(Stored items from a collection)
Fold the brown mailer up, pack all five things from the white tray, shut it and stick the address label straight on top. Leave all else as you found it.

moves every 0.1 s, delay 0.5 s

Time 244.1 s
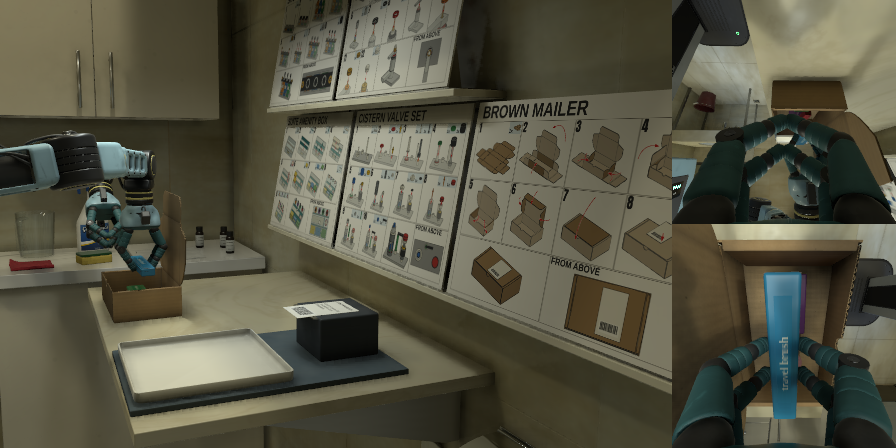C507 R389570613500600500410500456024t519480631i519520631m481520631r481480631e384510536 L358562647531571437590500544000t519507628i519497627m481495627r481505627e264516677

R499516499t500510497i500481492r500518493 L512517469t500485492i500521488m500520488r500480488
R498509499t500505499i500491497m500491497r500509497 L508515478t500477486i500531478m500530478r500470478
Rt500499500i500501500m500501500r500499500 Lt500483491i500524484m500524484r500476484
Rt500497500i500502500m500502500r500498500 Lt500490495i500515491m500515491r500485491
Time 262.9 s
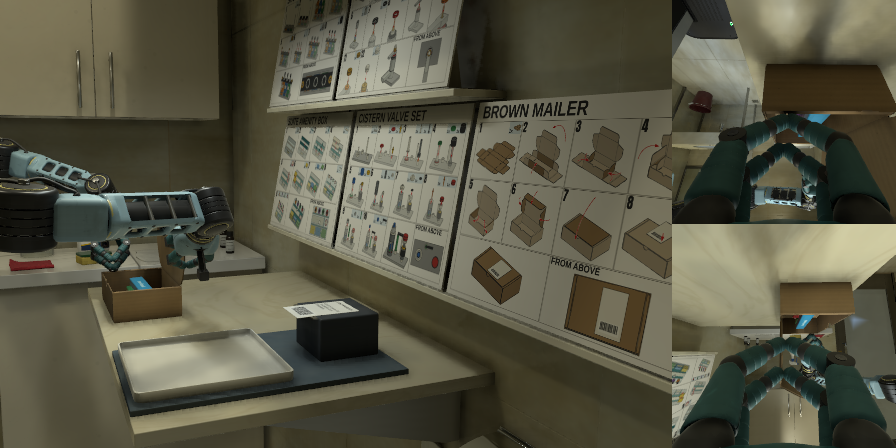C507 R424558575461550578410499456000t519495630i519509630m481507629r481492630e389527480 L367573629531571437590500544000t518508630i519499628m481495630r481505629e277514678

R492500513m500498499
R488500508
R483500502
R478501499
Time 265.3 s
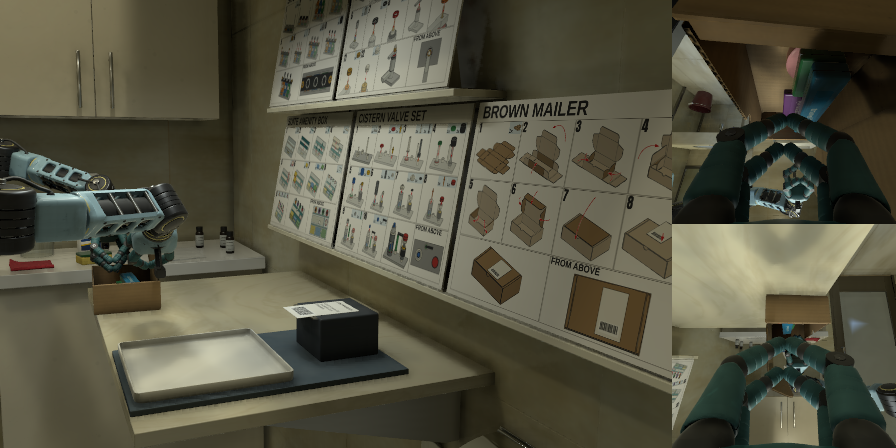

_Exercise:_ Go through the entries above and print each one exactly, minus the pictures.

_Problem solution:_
Fold the brown mailer up, pack all five things from the white tray, shut it and stick the address label straight on top. Leave all else as you found it.

moves every 0.1 s, delay 0.5 s

Time 244.1 s
C507 R389570613500600500410500456024t519480631i519520631m481520631r481480631e384510536 L358562647531571437590500544000t519507628i519497627m481495627r481505627e264516677

R499516499t500510497i500481492r500518493 L512517469t500485492i500521488m500520488r500480488
R498509499t500505499i500491497m500491497r500509497 L508515478t500477486i500531478m500530478r500470478
Rt500499500i500501500m500501500r500499500 Lt500483491i500524484m500524484r500476484
Rt500497500i500502500m500502500r500498500 Lt500490495i500515491m500515491r500485491
Time 262.9 s
C507 R424558575461550578410499456000t519495630i519509630m481507629r481492630e389527480 L367573629531571437590500544000t518508630i519499628m481495630r481505629e277514678

R492500513m500498499
R488500508
R483500502
R478501499
Time 265.3 s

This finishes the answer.